A eleição de Bruno de Carvalho

23 de Março de 2013. Os resultados parciais das eleições no Sporting Clube de Portugal foram conhecidos por volta das duas horas da manhã (do dia seguinte), e divulgados  por Eduardo Barroso, presidente da Mesa da Assembleia-Geral.

Os resultados eram ainda provisórios porque, a juntar aos votos presenciais, foram considerados apenas os votos por correspondência enviados até sexta-feira. A contagem definitiva seria feita na terça-feira seguinte mas nada mudou. Já não havia volta a dar, Bruno de Carvalho já ganhara!

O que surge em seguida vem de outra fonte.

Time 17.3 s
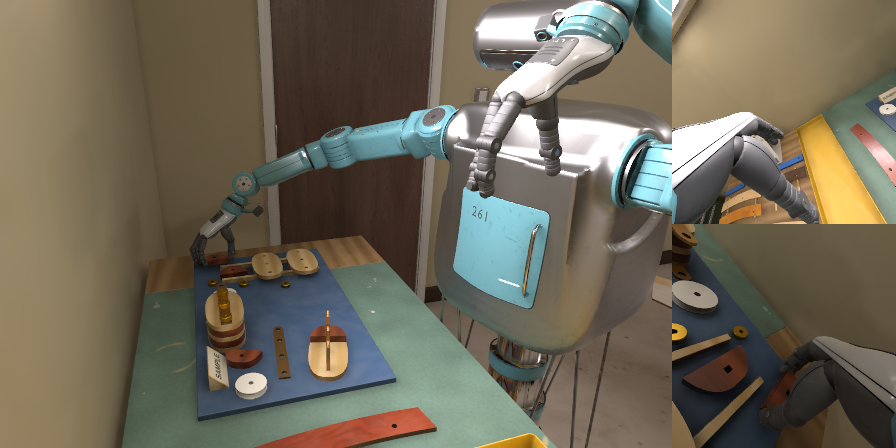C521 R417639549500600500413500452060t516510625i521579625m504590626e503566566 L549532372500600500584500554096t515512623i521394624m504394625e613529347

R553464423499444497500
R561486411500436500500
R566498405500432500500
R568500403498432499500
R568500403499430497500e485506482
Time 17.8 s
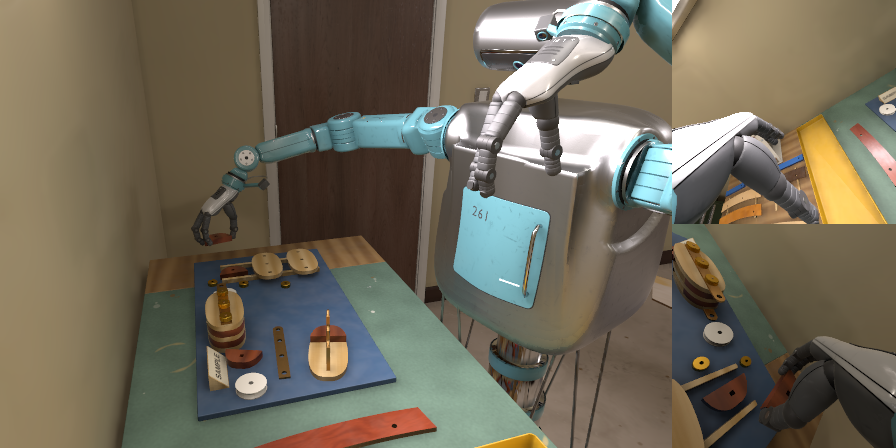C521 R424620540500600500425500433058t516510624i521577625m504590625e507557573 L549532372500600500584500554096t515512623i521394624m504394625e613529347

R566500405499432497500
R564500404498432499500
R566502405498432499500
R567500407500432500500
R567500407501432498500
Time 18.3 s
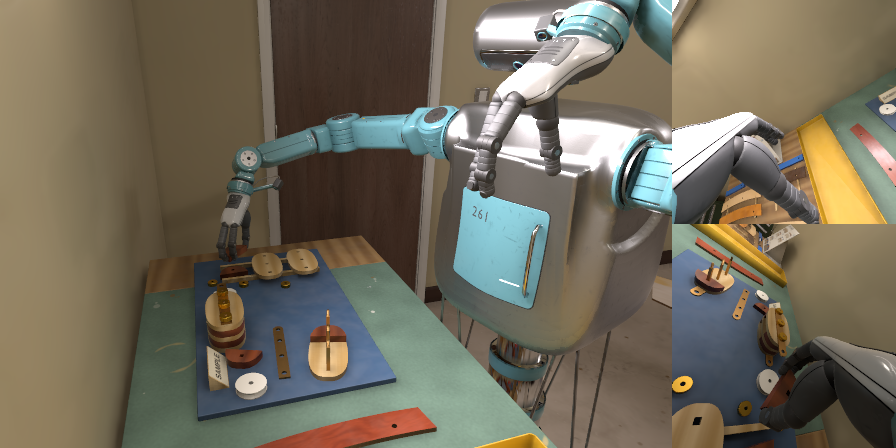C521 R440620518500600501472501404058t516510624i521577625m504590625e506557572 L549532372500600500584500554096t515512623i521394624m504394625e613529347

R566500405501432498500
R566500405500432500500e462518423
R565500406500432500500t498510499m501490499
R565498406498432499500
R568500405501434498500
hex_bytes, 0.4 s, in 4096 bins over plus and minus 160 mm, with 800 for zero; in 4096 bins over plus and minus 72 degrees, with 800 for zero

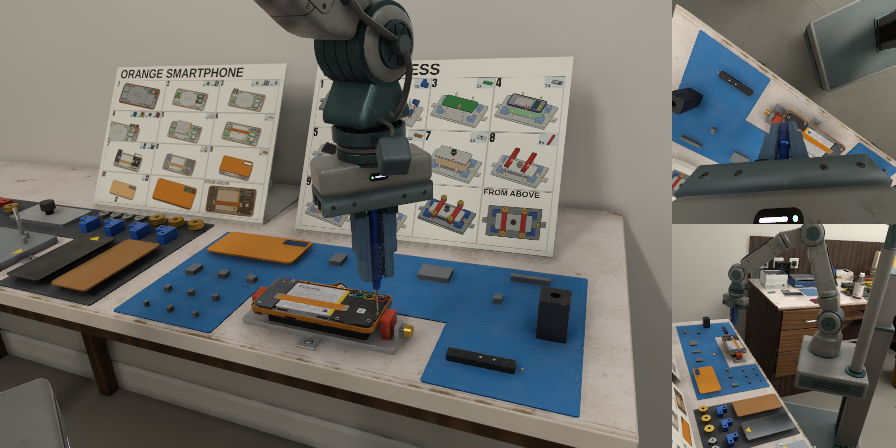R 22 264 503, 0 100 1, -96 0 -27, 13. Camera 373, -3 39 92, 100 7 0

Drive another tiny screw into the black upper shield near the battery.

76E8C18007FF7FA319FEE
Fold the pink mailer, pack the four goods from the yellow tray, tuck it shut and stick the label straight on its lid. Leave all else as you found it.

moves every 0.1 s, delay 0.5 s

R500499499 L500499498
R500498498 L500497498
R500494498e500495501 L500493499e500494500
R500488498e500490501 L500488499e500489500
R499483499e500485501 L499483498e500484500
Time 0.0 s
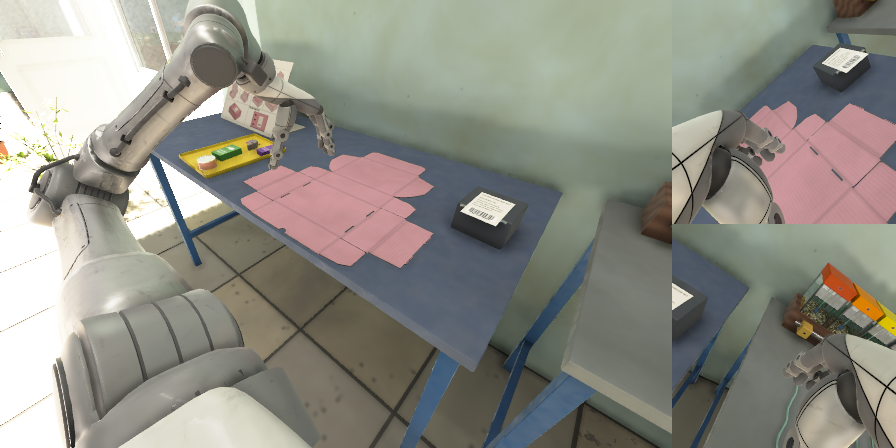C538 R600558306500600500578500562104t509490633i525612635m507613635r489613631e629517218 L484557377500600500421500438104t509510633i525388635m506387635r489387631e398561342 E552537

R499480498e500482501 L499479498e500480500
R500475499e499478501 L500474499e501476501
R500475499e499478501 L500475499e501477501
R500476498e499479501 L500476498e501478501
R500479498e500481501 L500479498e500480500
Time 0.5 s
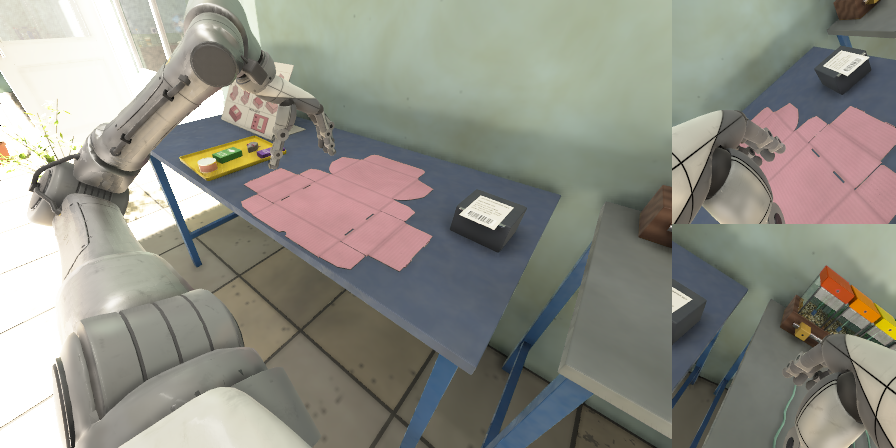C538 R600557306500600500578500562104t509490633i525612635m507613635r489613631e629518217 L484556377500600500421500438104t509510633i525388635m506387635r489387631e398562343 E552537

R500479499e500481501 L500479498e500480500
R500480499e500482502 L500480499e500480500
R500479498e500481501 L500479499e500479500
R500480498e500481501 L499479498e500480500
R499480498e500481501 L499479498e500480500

O novo presidente liderava a votação para o Conselho Diretivo com 45.327 votos, o que equivalia a 53,66 % dos votos e ainda 8.944 sócios votantes, o que correspondia a 59,54 %.

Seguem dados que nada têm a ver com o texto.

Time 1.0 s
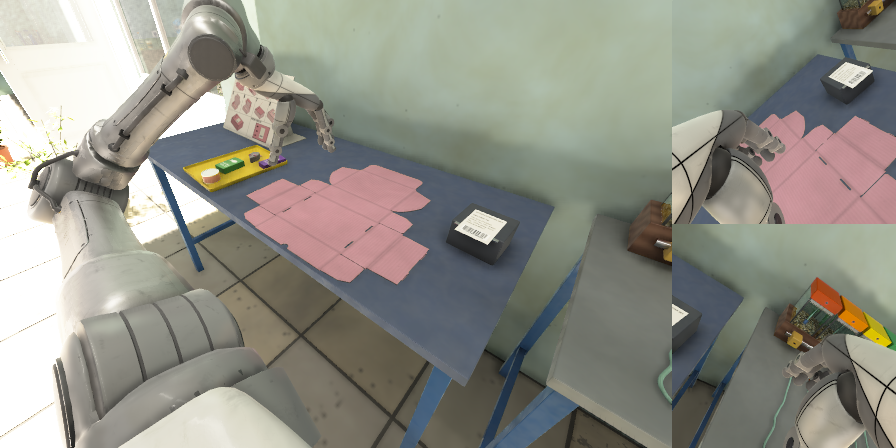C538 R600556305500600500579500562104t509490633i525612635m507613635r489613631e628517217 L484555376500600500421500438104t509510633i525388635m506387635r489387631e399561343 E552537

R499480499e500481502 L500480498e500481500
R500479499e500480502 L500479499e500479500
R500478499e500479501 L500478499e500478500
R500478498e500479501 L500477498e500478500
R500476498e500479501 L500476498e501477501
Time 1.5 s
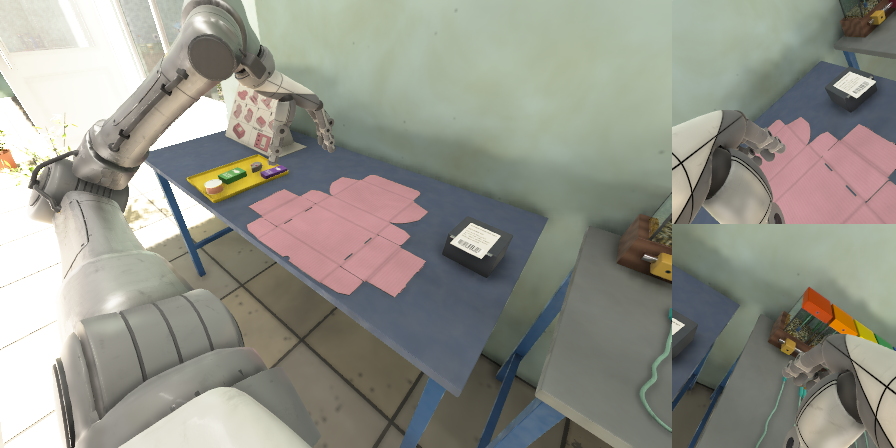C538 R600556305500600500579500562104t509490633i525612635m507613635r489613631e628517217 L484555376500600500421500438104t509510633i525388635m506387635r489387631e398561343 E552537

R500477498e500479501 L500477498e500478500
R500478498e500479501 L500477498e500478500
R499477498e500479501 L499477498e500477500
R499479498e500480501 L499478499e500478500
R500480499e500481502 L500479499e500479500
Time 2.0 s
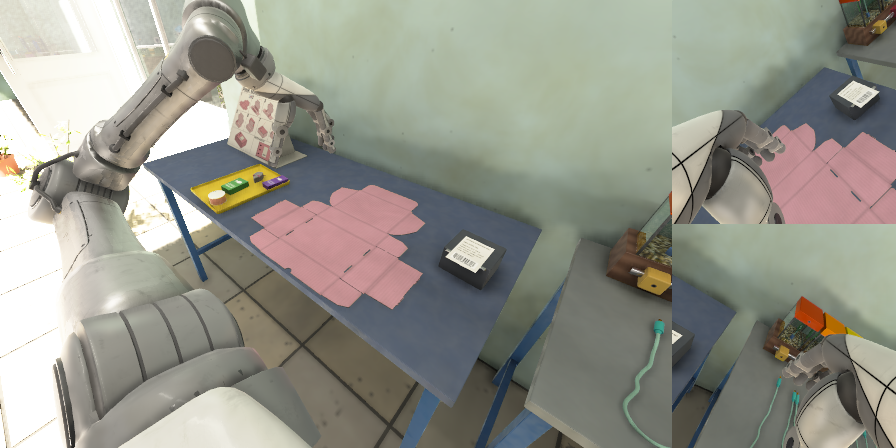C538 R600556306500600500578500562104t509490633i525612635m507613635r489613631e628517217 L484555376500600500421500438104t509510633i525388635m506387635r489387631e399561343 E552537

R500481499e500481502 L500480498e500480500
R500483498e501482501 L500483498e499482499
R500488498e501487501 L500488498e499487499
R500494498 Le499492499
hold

José Couceiro, candidato da Lista C, recebeu 38.327 votos, que correspondiam a 45,35 % e a 5.928 sócios (39, 46 %).

Quanto a Carlos Severino, da Lista A, recebeu 863 votos, que correspondiam a 1,02 % e 150 sócios votantes (1 %).

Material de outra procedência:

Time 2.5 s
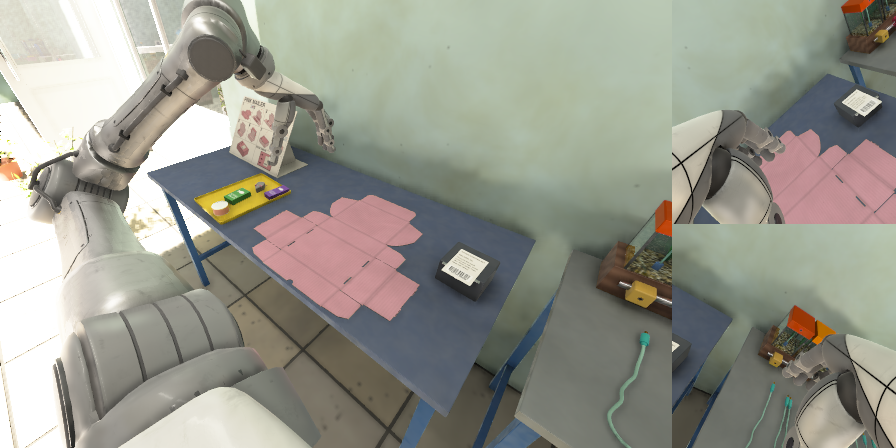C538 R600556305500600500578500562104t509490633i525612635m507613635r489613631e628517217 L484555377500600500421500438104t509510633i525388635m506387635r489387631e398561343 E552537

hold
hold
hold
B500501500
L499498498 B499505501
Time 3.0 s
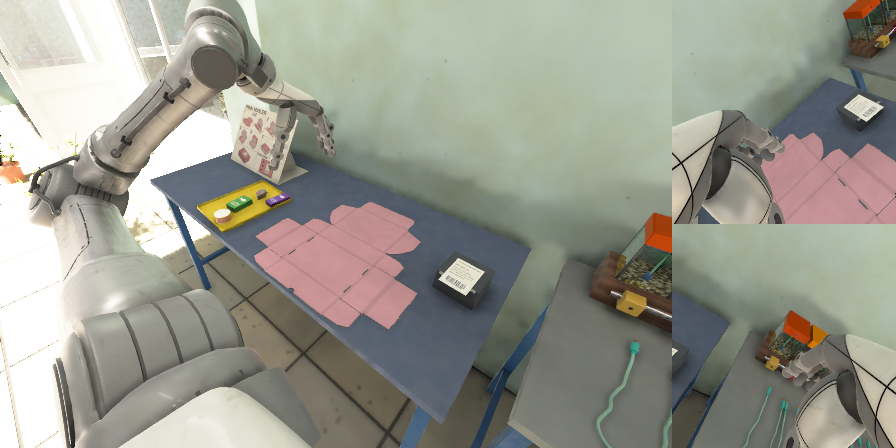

Na Assembleia-Geral, a liderança também era da Lista B, de Jaime Marta Soares, com 56,05% dos votos (39.105 votos). A lista C, de Tito Fontes, reunia 44, 46% dos votos (36186 votos) e a Lista A, de Carlos Teixeira, 5, 3% (4123 votos).

Quanto ao Conselho Fiscal e Independente, nova liderança da Lista B, de Jorge Bacelar Gouveia, com 43, 73% (36.218 votos). A Lista C, de Nuno Marques, tinha 35, 18% (29.104 votos), a Lista A, de António Lucas, 12,12% (312 sócios)e a Lista D (Independente) de Vicente Caldeira Pires, reuniu 18,89% das preferências.

Começava aí uma nova era no Sporting. As máximas prometidas por Bruno de Carvalho eram competência, rigor e inteligência. Augusto Inácio (que se manteria a treinar o Moreirense até final da época) e Virgílio Lopes foram os escolhidos como “braços-direitos” para o futebol (no qual continuou com Jesualdo Ferreira como treinador até ao final da época, que estava a ser “negra” – anunciando depois Leonardo Jardim para a nova temporada).

Os primeiros anos de Bruno de Carvalho foram um longo “arrumar de casa”, mudando pessoas e mentalidades. Com uma clara estratégia de impôr o Sporting para o lugar de liderança no desporto nacional, Bruno de Carvalho não se coibiu de afrontar os adversários diretos e as instâncias superiores, sempre numa defesa acérrima do clube. Em termos financeiros o clube começava a entrar num patamar organizacional talvez nunca visto.

Ao mesmo tempo Bruno de Carvalho cometeu erros, alguns dos quais não teve ou não tem tido problemas em reconhecer. A formação (futebol) do clube teve um período de queda de qualidade devido ao facto de (muitos o apontam) terem sido afastados técnicos competentes e escolhidos outros sem capacidades para este tipo de trabalho – entretanto foram havendo importantes correções neste campo. Por outro lado uma enorme exposição mediática também aconteceu com resultados, em alguns casos, discutíveis.

Em suma, notou-se uma mudança grande em quase todos os setores do clube e o saldo é claramente positivo em relação aos seus antecessores – como da noite para o dia! mas faltam os títulos no futebol (em 4 anos apenas 1 Taça de Portugal e 1 Supertaça).